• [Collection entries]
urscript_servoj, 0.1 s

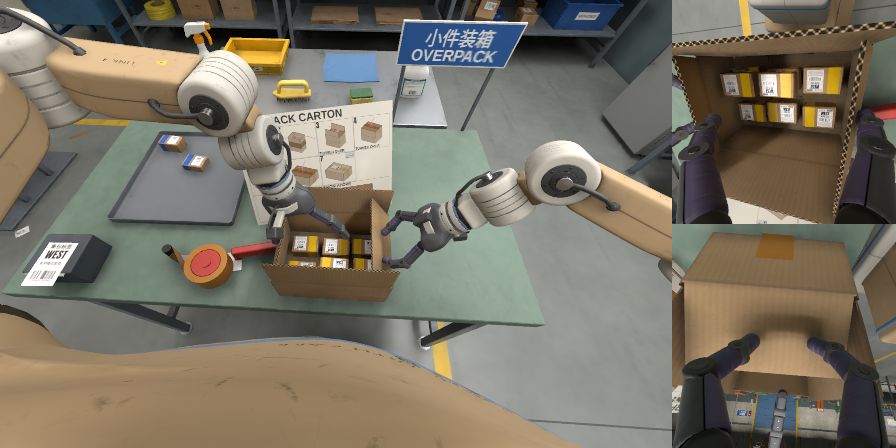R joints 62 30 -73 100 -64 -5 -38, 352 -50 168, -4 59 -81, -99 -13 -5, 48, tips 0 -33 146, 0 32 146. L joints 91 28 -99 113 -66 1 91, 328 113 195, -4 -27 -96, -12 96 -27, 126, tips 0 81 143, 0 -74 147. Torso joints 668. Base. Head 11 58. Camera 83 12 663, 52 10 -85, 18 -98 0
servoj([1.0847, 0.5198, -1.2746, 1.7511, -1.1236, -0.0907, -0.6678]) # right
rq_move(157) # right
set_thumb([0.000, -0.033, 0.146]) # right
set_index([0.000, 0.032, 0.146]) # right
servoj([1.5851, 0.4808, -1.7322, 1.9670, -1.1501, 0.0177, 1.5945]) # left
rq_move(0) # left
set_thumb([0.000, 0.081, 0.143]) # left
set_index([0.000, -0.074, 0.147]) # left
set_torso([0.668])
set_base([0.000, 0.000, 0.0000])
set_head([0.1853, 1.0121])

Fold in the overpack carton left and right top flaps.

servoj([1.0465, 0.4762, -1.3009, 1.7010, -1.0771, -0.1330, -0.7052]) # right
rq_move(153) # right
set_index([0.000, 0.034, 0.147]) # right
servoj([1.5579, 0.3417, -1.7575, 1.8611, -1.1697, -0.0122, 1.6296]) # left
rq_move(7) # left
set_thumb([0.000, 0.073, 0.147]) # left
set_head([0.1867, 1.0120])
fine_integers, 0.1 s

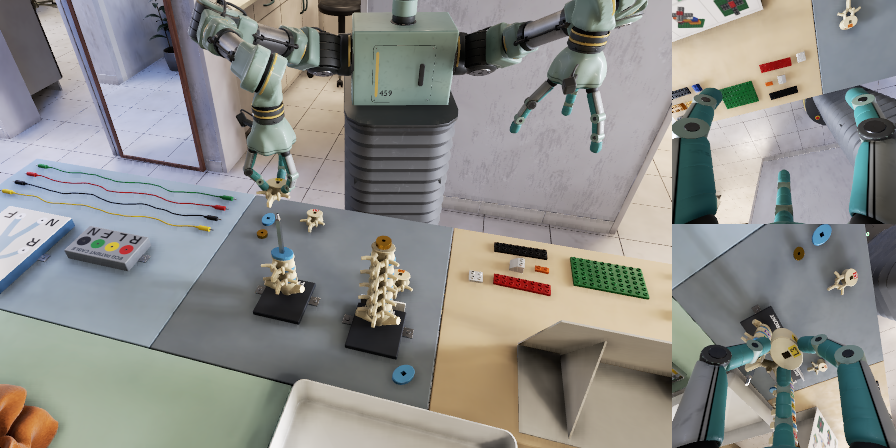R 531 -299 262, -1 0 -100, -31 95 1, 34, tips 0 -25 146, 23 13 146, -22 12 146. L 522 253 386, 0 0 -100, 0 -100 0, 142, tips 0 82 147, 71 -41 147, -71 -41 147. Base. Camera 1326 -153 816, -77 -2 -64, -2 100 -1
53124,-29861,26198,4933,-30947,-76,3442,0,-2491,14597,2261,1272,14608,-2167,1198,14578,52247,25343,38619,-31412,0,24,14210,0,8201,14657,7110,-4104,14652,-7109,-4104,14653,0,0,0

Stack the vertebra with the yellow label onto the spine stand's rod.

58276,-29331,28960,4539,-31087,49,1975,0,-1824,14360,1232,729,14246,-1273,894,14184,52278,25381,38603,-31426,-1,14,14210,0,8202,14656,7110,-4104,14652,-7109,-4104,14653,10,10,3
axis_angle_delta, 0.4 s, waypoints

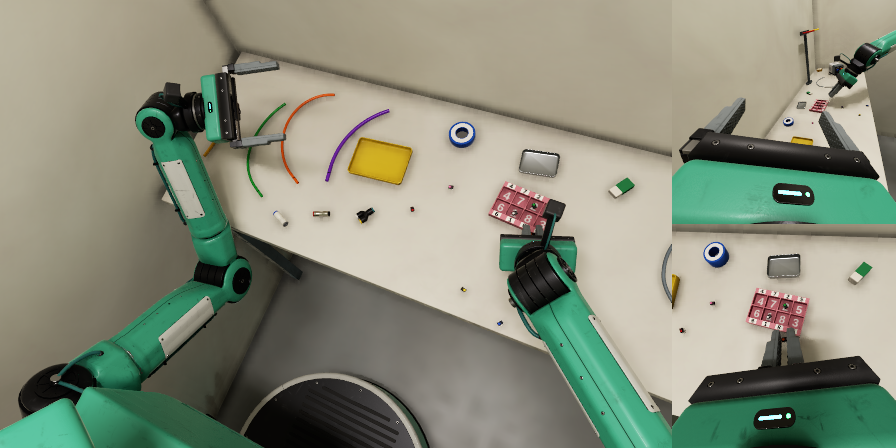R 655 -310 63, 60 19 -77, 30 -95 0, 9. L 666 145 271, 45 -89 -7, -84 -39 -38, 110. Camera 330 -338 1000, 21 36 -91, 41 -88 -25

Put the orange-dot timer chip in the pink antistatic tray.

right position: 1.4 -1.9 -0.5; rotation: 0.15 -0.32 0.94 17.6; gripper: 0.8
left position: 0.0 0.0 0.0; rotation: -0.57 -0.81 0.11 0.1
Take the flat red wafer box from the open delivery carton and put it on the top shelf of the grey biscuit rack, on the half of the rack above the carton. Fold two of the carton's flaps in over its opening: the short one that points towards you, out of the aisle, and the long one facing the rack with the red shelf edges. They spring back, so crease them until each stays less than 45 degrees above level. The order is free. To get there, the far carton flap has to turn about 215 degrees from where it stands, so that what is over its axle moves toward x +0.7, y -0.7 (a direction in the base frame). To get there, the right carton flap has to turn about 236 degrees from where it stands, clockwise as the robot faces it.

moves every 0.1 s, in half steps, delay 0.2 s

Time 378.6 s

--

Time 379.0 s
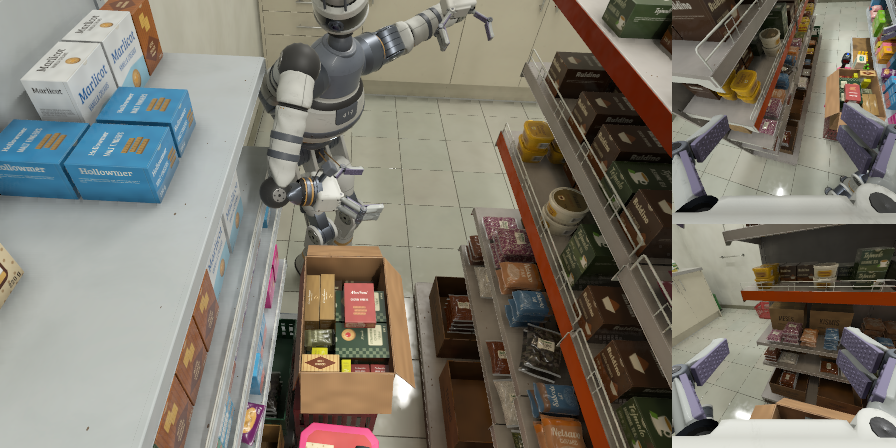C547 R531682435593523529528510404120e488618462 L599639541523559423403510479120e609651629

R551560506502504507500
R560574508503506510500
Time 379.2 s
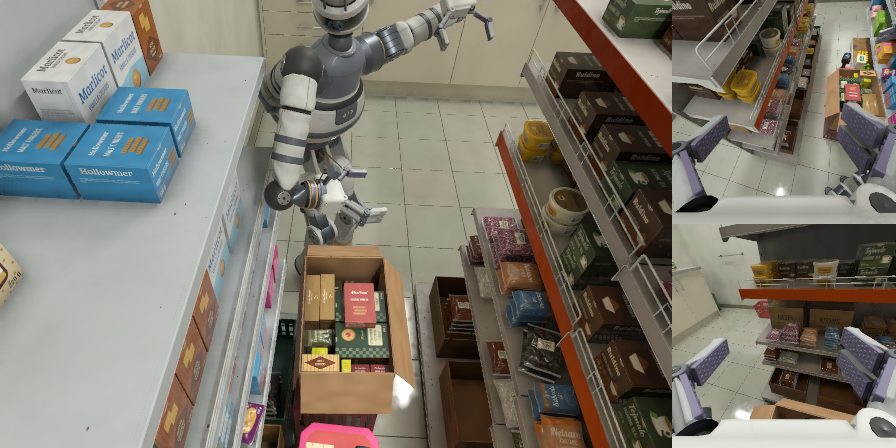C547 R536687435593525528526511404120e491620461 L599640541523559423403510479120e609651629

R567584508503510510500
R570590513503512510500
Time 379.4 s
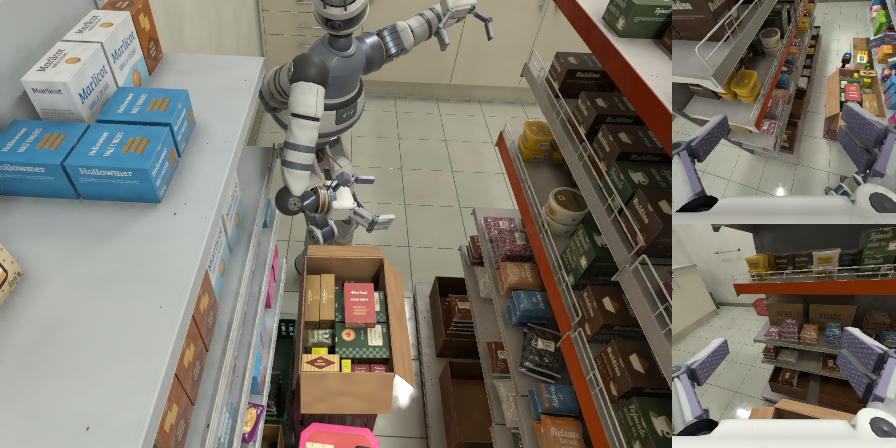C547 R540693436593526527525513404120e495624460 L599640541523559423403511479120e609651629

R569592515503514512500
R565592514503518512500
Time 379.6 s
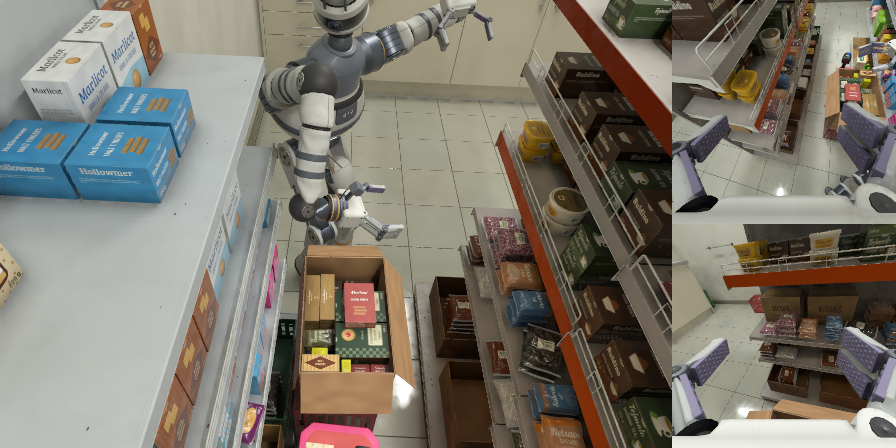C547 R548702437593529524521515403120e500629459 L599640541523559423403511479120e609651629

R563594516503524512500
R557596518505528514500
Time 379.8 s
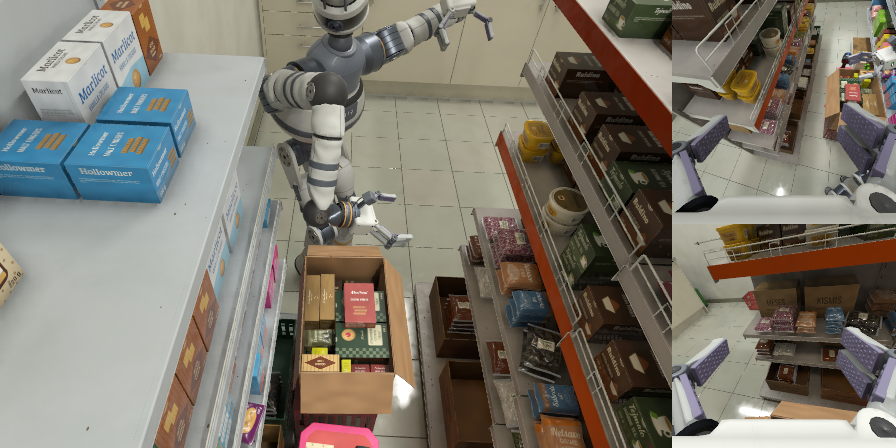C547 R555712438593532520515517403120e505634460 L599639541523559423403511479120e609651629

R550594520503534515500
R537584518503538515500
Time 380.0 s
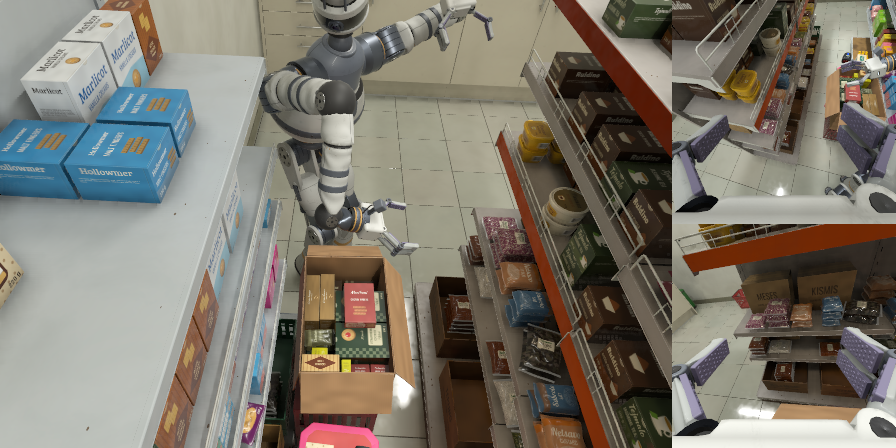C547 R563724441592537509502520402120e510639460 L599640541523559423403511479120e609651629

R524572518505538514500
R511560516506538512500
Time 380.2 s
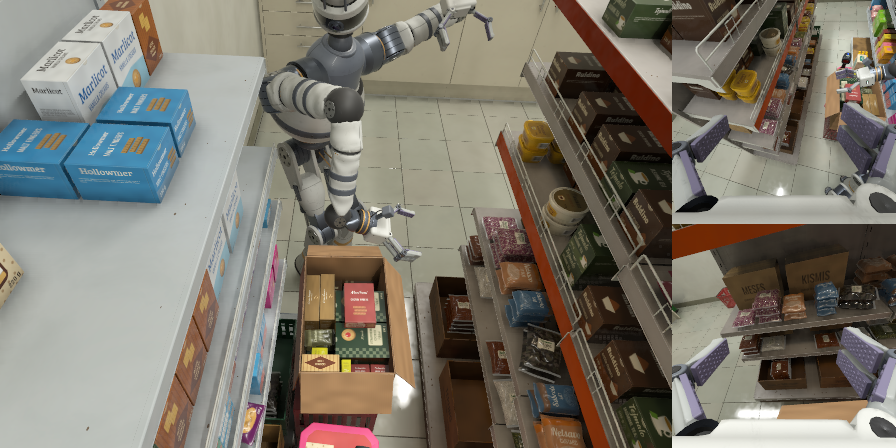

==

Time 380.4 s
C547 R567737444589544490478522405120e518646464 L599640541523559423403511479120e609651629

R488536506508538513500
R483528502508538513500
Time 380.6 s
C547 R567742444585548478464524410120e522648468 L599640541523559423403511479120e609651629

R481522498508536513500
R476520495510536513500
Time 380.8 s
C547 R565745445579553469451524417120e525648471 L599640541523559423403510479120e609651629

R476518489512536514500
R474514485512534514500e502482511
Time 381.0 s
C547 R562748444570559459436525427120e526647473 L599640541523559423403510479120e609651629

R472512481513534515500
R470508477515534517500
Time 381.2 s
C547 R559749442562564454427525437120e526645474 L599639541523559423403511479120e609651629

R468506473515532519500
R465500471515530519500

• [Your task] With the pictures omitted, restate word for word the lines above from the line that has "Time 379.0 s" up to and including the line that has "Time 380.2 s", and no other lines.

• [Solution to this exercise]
Time 379.0 s
C547 R531682435593523529528510404120e488618462 L599639541523559423403510479120e609651629

R551560506502504507500
R560574508503506510500
Time 379.2 s
C547 R536687435593525528526511404120e491620461 L599640541523559423403510479120e609651629

R567584508503510510500
R570590513503512510500
Time 379.4 s
C547 R540693436593526527525513404120e495624460 L599640541523559423403511479120e609651629

R569592515503514512500
R565592514503518512500
Time 379.6 s
C547 R548702437593529524521515403120e500629459 L599640541523559423403511479120e609651629

R563594516503524512500
R557596518505528514500
Time 379.8 s
C547 R555712438593532520515517403120e505634460 L599639541523559423403511479120e609651629

R550594520503534515500
R537584518503538515500
Time 380.0 s
C547 R563724441592537509502520402120e510639460 L599640541523559423403511479120e609651629

R524572518505538514500
R511560516506538512500
Time 380.2 s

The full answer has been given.